I let her know what was happening in my life. Immediately she took the most concerned tone, as if the only matter of interest between us was my cancer. “I feel terrible bothering you about my problems” and “I’ll just call my cancer doctor if I need anything so you can focus on healing.” I insisted I wanted to be available to help her, too, especially if she was having a hard time reaching her oncology team; she would have none of it.
I can’t say exactly what touched me so much about this exchange. I think having one of my most vulnerable patients echo the sentiments of my less vulnerable patients, friends, and family members brought home the sincerity of the message I keep receiving: “this is your time, do what you need, ask for help, we have your back.”
As a people-pleaser, I am more comfortable doing favors than asking for them. Only now am I realizing that, to fully participate in a community, it’s essential to receive support, too.
I left that conversation with my fine, steroid-enhanced mood. It lasted for days. Friends came to town from California for the New Years weekend, and I had as sweet a day in the copious Cascade snow as I can ever remember.
OK, the next day I finally started to get signs of the dreaded mucositis (inflammation and break down of the mucosal lining of the mouth) that afflicts almost everyone who undergoes this style of treatment. Some ulcerations on my tongue made speaking uncomfortable, and eating almost unbearable. I’ll admit it; it’s hard to find joy when in pain compounded by worry (“OMG I should not have made that Mike Tyson comparison last week because I am feeling decidedly not tough enough to keep eating like this for another 2 months”).

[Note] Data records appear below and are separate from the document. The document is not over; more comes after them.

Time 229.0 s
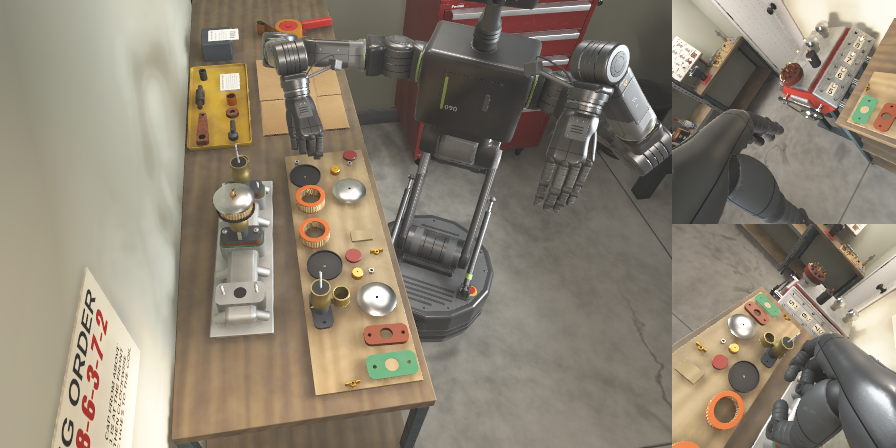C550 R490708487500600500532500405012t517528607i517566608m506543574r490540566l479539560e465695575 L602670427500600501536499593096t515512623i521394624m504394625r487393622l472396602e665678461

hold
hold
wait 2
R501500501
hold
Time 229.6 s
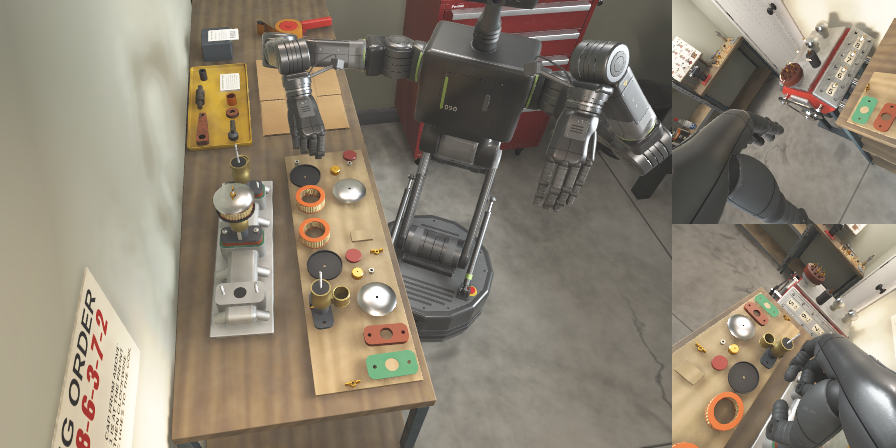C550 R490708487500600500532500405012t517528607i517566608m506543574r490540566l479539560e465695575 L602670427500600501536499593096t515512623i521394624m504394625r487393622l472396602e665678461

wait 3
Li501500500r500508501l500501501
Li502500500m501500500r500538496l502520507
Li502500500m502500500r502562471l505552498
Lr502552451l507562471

Maybe it was yesterday’s dexamethasone-enriched cisplatin infusion (#3 of 7!), but I’m definitely a bit better today. Eating anything other than fatty dairy is dismal, like someone is scratching the back of my throat with 200 grit sandpaper, but I can do it. I’m enjoying life at this moment.
The harder this experience gets, I hope it teaches me that I can let go of the need for joy and pleasure to embrace my mission in life and contribute to the world around me. I’m not there yet. Joy is still a much-sought companion, and I celebrate every one of her visits.
Buzz,
The throat constriction and pain while eating which you describe so vividly sound pretty rough and you certainly have our utmost sympathy for what you must endure to get better.

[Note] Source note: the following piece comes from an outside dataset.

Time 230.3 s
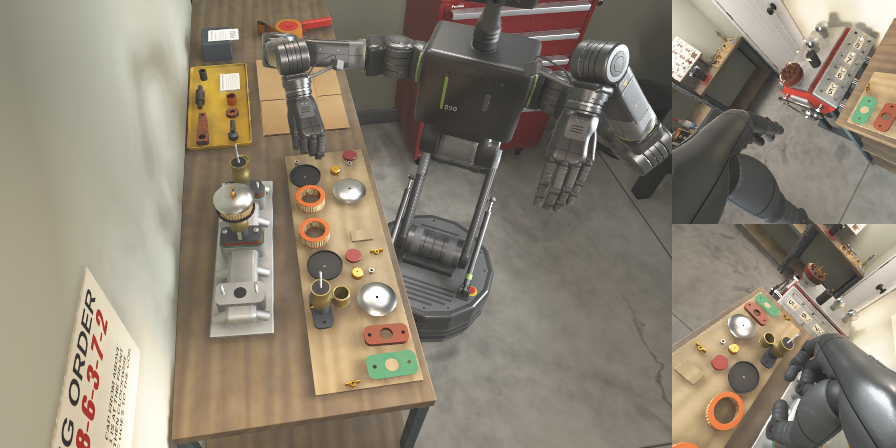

I know you can handle this, but the cost is obviously very high and we are so grateful you are in a supportive and beautiful environment. We think of you every day and happy to help with anything you may need on our end.
Just wanted you to know that I stopped by the office yesterday and Afsoun is doing great and is a real caring and competent trooper for all of your patients in your absence.
Much aloha,
jer
Your elocution and ability to articulate such intricate thought is spellbinding and inspirational, Buzz. I'm rooting for you. Not for your survival... we know that's going to happen. I'm rooting for you to find all the jewels of existence that are buried inside your journey with 'struggle'. Thank you for sharing so vulnerably.